The once-ideal neighborhood of lawyers, business executives, and Stanford University professors has been transformed into a space dominated by construction equipment, surveillance, and frequent extravagant parties as a result of Zuckerberg spending more than $110 million on at least 11 homes on Edgewood Drive and Hamilton Avenue over the previous 14 years.

In an area where there is a severe housing shortage, some of these properties are vacant, while others have been transformed into guest houses, lush gardens, a pickleball court, a pool with a hydrofloor, and—for a while at least—a private school for Zuckerberg’s kids and a number of others (a use that seems to violate local zoning laws).

Underneath the compound, Zuckerberg added 7,000 square feet of space described as “basements,” which to area residents are more akin to “bunkers” or a “billionaire’s bat cave.” Zuckerberg similarly added a 5,000-square-foot underground structure to his compound in Hawaii, which he insists is not a “doomsday bunker.”

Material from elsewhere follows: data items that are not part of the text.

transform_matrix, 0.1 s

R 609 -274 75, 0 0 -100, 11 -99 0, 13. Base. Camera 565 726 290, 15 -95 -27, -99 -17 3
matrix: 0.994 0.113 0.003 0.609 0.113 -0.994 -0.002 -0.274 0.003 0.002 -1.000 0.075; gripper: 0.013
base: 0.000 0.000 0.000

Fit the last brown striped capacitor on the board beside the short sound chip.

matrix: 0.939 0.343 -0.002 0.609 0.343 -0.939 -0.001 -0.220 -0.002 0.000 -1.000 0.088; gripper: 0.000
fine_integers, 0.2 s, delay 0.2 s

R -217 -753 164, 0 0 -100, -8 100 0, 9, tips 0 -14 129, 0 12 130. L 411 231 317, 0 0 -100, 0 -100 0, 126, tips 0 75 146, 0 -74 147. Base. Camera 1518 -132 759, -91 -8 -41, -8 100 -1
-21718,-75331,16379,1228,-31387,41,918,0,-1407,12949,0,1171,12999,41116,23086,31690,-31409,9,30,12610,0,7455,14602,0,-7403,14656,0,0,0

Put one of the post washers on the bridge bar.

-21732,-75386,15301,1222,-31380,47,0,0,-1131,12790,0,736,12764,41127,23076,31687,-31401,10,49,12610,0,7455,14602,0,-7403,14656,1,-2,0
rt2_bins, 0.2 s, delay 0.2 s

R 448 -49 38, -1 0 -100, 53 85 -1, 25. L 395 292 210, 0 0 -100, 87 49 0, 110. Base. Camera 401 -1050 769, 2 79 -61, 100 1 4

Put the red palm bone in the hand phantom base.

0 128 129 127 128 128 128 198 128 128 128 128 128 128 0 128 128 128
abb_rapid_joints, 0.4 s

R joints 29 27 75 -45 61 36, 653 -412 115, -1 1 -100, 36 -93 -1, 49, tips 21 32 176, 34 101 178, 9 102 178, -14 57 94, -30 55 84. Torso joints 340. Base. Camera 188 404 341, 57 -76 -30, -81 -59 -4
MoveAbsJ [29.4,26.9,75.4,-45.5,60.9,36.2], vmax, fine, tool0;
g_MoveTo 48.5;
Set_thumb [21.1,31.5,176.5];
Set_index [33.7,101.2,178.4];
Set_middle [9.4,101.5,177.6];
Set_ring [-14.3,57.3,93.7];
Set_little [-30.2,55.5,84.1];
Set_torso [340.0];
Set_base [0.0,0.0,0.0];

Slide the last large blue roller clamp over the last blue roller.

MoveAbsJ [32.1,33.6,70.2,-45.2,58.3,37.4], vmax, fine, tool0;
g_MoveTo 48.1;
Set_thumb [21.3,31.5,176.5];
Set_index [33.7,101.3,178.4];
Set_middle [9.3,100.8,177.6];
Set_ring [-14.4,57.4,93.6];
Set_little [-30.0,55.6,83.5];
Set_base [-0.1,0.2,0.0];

Much of the discontent centers on the nearly eight years of continual construction. Several neighbors cited street blockages, debris, and relentless noise as ongoing issues.

Zuckerberg’s property controversy

The noise-canceling headphones were among several gifts extended by Zuckerberg’s staff to appease neighbors during particularly loud periods, along with bottles of sparkling wine and boxes of Krispy Kreme doughnuts. These gestures, however, have not always been effective. Some of his neighbors say their community has been transformed—and not in a good way—by absentee ownership, strict privacy barriers, and heavy security presence, including cameras overlooking adjacent properties and frequent patrols by private security guards.

Meta didn’t immediately respond to a request for comment.

Zuckerberg and his neighbors have previously spat over real estate developments. A plan to destroy four houses and build a larger compound with smaller residences and spacious basements was turned down by Palo Alto officials in 2016. In the end, Zuckerberg moved slowly, completing identical work piecemeal to avoid additional regulatory obstacles, even though the city rejected the particular application. Since then, the Palo Alto City Council and several locals have denounced what they say is the city’s regulatory passivity and the abuse of zoning loopholes.

The range of homes in Zuckerberg’s portfolio goes well beyond Palo Alto. He has a 2,300-acre estate in Kauai, Hawaii, and his development plans and land purchases have occasionally sparked controversy in the community.

He also owns homes at Lake Tahoe and a mansion in Washington, D.C.